Paper v. S.D. Warren Co.

229 F.R.D. 28, 178 L.R.R.M. (BNA) 2118, 2005 U.S. Dist. LEXIS 12620, 2005 WL 1515326
CourtDistrict Court, D. Maine
DecidedJune 24, 2005
DocketNo. CIV. 03-225-BW
StatusPublished

This text of 229 F.R.D. 28 (Paper v. S.D. Warren Co.) is published on Counsel Stack Legal Research, covering District Court, D. Maine primary law. Counsel Stack provides free access to over 12 million legal documents including statutes, case law, regulations, and constitutions.

Bluebook
Paper v. S.D. Warren Co., 229 F.R.D. 28, 178 L.R.R.M. (BNA) 2118, 2005 U.S. Dist. LEXIS 12620, 2005 WL 1515326 (D. Me. 2005).

Opinion

ORDER ON MOTIONS TO STRIKE

WOODCOCK, District Judge.

In response to Plaintiff Paper, Allied-Industrial, Chemical and Energy Workers International Union, Local 1-9 AFL-CIO, CLC (PACE)’s Second Motion for Summary Judgment, Defendant S.D. Warren Company, d/b/a Sappi Fine Paper North America (Somerset Plant) (Sappi) filed two Motions to Strike.1 (Docket #41, 50).

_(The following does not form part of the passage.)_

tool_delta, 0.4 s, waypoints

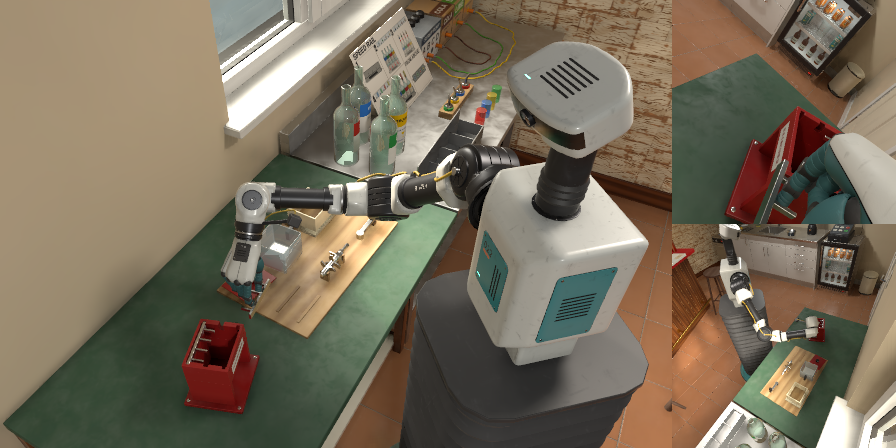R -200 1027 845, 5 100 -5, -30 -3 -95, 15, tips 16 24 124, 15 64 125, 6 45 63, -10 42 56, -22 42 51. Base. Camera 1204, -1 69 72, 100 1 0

PACE has re[30]*30sponded (Docket ## 45, 51), and has filed a Motion to Amend Paragraphs 1, 29, and 57 of its Reply Statement of Material Fact. (Docket # 51).

I. Sappi’s First Motion to Strike: What William Carver Would Have Done

William Carver, the Union’s international representative, represented PACE at the arbitration hearing on July 11, 2003 now the subject of this action. Plaintiff’s Statement of Material Fact (PSMF) at 116. In support of its Motion for Summary Judgment, PACE submitted an affidavit from Mr. Carver in which he says what he would have done at the arbitration hearing, had he known the employee’s post-discharge conduct was at issue.2 Characterizing such statements as “speculative musings,” Sappi argues that “self-serving speculation is no substitute” for personal knowledge. Def.’s Mot. to Strike at 1-2 (Docket # 41). PACE responds that Mr. Carver is offering testimony as an expert, not lay witness and, therefore, the evidence is admissible under Federal Rule of Evidence 702. PL’s Response to Def.’s Mot. to Strike at 1^4 (Docket #45). PACE likens Mr. Carver’s statements to an oncologist’s statements by of what she would have done, if the mammography had revealed an abnormality. Id. at 2-3.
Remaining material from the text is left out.